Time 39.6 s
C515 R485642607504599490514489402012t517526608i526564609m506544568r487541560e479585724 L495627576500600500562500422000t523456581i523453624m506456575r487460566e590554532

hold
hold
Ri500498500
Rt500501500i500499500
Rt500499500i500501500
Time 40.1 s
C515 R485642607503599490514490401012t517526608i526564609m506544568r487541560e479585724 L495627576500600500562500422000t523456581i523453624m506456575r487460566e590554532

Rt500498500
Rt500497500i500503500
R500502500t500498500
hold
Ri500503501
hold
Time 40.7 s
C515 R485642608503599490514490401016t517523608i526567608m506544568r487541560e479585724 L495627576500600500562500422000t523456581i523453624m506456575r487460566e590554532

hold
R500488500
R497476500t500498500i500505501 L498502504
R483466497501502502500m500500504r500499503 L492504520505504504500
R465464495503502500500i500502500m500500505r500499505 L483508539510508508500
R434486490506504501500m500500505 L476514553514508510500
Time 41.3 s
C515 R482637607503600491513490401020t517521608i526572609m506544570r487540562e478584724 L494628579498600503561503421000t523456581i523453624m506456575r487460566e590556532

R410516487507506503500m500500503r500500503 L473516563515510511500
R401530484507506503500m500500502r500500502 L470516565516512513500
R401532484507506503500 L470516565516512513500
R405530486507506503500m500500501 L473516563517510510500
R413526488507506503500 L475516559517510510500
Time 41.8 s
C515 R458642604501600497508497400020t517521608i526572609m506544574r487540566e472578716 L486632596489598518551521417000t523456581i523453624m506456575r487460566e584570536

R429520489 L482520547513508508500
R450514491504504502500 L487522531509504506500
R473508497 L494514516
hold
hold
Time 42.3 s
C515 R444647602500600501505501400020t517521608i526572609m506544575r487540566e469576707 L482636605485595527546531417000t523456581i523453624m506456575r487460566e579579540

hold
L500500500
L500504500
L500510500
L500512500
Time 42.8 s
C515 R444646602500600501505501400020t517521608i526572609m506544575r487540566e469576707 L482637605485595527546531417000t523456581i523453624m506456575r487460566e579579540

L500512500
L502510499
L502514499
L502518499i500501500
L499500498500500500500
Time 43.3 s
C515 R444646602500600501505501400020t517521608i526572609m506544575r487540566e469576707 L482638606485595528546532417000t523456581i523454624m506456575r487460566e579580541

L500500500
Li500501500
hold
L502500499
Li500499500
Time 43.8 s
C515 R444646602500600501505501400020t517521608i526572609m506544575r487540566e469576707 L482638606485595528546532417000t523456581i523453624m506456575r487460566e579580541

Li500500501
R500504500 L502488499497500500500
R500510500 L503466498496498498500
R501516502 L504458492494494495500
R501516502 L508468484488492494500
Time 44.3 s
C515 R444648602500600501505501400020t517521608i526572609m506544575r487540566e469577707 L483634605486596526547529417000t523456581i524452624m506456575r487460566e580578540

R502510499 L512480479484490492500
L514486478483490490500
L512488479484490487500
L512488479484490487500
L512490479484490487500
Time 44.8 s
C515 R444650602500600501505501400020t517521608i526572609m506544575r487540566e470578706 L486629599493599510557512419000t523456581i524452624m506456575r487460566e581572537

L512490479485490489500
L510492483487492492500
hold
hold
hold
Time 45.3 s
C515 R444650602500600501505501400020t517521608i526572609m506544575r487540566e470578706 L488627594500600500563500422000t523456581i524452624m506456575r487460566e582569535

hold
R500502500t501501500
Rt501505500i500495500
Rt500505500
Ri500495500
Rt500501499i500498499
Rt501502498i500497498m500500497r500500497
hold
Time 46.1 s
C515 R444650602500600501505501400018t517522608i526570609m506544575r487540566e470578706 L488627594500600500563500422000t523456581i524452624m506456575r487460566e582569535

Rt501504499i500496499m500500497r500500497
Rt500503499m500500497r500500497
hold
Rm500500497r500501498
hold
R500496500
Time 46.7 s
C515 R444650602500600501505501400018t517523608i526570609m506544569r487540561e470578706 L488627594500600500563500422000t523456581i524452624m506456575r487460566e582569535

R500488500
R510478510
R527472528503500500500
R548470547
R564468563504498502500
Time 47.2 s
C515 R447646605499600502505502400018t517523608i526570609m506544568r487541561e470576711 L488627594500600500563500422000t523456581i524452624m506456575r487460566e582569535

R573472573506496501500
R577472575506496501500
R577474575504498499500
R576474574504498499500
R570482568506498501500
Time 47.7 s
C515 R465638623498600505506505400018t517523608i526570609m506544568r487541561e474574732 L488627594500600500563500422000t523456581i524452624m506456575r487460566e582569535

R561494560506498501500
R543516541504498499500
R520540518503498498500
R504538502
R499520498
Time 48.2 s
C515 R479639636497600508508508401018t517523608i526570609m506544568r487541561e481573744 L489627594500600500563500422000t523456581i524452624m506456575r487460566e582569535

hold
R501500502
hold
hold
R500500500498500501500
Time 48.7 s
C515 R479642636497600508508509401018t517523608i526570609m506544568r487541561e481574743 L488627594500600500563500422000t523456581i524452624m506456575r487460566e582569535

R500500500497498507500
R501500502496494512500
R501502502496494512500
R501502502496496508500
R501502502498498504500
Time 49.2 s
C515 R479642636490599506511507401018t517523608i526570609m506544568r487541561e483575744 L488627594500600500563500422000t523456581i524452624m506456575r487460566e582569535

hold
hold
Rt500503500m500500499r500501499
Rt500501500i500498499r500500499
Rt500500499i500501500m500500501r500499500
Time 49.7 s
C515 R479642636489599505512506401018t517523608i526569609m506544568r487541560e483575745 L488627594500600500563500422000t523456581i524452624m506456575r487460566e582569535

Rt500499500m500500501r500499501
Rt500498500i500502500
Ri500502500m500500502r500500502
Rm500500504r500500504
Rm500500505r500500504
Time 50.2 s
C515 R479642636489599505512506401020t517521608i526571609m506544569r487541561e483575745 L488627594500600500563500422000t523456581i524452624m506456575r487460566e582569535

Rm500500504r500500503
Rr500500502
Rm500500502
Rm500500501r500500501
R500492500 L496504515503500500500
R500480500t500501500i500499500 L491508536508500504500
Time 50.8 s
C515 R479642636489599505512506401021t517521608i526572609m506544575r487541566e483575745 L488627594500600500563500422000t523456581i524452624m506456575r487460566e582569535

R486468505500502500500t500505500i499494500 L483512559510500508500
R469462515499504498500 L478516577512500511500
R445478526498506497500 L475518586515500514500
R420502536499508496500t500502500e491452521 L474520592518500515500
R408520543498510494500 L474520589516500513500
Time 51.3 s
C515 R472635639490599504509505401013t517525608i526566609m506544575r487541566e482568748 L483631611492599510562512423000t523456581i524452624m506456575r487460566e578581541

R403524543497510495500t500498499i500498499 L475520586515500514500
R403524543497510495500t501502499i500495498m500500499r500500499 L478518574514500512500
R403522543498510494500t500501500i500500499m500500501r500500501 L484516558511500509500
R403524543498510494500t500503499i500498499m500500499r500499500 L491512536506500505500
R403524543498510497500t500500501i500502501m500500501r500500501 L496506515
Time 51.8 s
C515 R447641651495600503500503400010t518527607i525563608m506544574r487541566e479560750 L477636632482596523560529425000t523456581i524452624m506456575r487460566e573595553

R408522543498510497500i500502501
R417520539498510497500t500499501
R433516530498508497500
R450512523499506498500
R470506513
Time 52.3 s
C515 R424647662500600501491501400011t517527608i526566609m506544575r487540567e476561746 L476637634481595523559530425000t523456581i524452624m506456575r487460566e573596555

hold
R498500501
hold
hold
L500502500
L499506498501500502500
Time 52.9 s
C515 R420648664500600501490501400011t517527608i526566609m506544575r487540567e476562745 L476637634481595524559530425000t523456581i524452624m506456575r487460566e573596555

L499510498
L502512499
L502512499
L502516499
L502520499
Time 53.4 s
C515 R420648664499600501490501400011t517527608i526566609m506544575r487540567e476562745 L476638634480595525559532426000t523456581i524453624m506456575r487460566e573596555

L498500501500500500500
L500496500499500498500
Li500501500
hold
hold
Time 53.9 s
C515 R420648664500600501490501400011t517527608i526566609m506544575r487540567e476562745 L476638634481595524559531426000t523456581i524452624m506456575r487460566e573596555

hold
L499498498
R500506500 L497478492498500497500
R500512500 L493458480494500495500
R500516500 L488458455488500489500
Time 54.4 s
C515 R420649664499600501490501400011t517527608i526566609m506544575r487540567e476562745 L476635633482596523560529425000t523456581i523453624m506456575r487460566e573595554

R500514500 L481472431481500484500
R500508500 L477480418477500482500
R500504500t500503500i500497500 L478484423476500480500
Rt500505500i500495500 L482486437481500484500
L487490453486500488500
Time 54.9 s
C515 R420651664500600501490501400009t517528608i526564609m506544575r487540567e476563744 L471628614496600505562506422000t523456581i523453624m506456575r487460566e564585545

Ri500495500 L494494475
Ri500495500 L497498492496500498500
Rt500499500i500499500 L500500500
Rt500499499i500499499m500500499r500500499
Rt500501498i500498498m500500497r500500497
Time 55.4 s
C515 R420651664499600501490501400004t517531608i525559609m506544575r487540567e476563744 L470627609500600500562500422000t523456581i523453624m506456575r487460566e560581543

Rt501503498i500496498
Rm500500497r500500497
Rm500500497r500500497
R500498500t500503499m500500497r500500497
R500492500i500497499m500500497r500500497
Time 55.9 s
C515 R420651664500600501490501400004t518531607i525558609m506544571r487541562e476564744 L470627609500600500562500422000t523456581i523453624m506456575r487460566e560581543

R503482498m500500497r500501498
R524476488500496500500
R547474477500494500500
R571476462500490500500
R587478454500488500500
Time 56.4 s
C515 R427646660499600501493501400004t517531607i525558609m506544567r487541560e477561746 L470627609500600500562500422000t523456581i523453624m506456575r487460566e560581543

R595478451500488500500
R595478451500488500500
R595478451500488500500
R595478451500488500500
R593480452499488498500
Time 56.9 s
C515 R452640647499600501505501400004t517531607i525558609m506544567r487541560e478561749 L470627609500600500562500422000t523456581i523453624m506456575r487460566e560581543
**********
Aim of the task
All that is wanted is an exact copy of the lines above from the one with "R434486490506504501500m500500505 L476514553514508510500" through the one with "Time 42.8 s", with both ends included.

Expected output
R434486490506504501500m500500505 L476514553514508510500
Time 41.3 s
C515 R482637607503600491513490401020t517521608i526572609m506544570r487540562e478584724 L494628579498600503561503421000t523456581i523453624m506456575r487460566e590556532

R410516487507506503500m500500503r500500503 L473516563515510511500
R401530484507506503500m500500502r500500502 L470516565516512513500
R401532484507506503500 L470516565516512513500
R405530486507506503500m500500501 L473516563517510510500
R413526488507506503500 L475516559517510510500
Time 41.8 s
C515 R458642604501600497508497400020t517521608i526572609m506544574r487540566e472578716 L486632596489598518551521417000t523456581i523453624m506456575r487460566e584570536

R429520489 L482520547513508508500
R450514491504504502500 L487522531509504506500
R473508497 L494514516
hold
hold
Time 42.3 s
C515 R444647602500600501505501400020t517521608i526572609m506544575r487540566e469576707 L482636605485595527546531417000t523456581i523453624m506456575r487460566e579579540

hold
L500500500
L500504500
L500510500
L500512500
Time 42.8 s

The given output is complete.